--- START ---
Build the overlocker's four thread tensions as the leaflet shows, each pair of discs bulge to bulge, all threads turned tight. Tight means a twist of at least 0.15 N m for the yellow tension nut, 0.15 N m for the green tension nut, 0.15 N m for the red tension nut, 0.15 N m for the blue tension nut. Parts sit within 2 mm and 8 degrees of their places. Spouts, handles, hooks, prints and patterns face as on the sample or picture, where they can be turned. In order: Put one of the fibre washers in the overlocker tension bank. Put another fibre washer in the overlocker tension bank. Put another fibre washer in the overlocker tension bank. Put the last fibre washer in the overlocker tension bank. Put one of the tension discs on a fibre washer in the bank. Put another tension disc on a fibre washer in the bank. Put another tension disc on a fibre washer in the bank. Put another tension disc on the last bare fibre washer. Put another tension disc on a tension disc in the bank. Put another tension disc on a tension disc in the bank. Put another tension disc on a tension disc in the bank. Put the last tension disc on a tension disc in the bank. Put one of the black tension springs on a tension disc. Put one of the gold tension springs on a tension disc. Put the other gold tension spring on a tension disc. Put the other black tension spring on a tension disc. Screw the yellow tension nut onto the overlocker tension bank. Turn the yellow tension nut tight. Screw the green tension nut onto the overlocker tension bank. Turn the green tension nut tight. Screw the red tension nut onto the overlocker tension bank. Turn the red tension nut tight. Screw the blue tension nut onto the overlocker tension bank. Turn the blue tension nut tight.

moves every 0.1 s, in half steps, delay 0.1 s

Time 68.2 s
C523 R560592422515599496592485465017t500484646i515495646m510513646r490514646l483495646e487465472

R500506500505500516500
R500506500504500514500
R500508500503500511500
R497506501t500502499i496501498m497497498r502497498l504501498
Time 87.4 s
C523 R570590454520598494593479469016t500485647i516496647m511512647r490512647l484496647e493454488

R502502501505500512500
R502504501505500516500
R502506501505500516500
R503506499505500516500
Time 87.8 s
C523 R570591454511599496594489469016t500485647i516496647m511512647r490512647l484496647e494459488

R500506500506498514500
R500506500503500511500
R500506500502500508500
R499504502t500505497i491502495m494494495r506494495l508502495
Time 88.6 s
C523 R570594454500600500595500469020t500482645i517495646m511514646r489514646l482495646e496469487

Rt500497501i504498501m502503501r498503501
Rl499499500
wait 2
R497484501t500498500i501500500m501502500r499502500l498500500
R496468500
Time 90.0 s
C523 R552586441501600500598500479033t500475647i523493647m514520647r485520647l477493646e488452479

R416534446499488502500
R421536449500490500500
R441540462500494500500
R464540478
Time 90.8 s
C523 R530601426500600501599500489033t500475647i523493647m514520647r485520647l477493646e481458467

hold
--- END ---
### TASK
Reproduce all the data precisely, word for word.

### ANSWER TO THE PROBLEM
Build the overlocker's four thread tensions as the leaflet shows, each pair of discs bulge to bulge, all threads turned tight. Tight means a twist of at least 0.15 N m for the yellow tension nut, 0.15 N m for the green tension nut, 0.15 N m for the red tension nut, 0.15 N m for the blue tension nut. Parts sit within 2 mm and 8 degrees of their places. Spouts, handles, hooks, prints and patterns face as on the sample or picture, where they can be turned. In order: Put one of the fibre washers in the overlocker tension bank. Put another fibre washer in the overlocker tension bank. Put another fibre washer in the overlocker tension bank. Put the last fibre washer in the overlocker tension bank. Put one of the tension discs on a fibre washer in the bank. Put another tension disc on a fibre washer in the bank. Put another tension disc on a fibre washer in the bank. Put another tension disc on the last bare fibre washer. Put another tension disc on a tension disc in the bank. Put another tension disc on a tension disc in the bank. Put another tension disc on a tension disc in the bank. Put the last tension disc on a tension disc in the bank. Put one of the black tension springs on a tension disc. Put one of the gold tension springs on a tension disc. Put the other gold tension spring on a tension disc. Put the other black tension spring on a tension disc. Screw the yellow tension nut onto the overlocker tension bank. Turn the yellow tension nut tight. Screw the green tension nut onto the overlocker tension bank. Turn the green tension nut tight. Screw the red tension nut onto the overlocker tension bank. Turn the red tension nut tight. Screw the blue tension nut onto the overlocker tension bank. Turn the blue tension nut tight.

moves every 0.1 s, in half steps, delay 0.1 s

Time 68.2 s
C523 R560592422515599496592485465017t500484646i515495646m510513646r490514646l483495646e487465472

R500506500505500516500
R500506500504500514500
R500508500503500511500
R497506501t500502499i496501498m497497498r502497498l504501498
Time 87.4 s
C523 R570590454520598494593479469016t500485647i516496647m511512647r490512647l484496647e493454488

R502502501505500512500
R502504501505500516500
R502506501505500516500
R503506499505500516500
Time 87.8 s
C523 R570591454511599496594489469016t500485647i516496647m511512647r490512647l484496647e494459488

R500506500506498514500
R500506500503500511500
R500506500502500508500
R499504502t500505497i491502495m494494495r506494495l508502495
Time 88.6 s
C523 R570594454500600500595500469020t500482645i517495646m511514646r489514646l482495646e496469487

Rt500497501i504498501m502503501r498503501
Rl499499500
wait 2
R497484501t500498500i501500500m501502500r499502500l498500500
R496468500
Time 90.0 s
C523 R552586441501600500598500479033t500475647i523493647m514520647r485520647l477493646e488452479

R416534446499488502500
R421536449500490500500
R441540462500494500500
R464540478
Time 90.8 s
C523 R530601426500600501599500489033t500475647i523493647m514520647r485520647l477493646e481458467

hold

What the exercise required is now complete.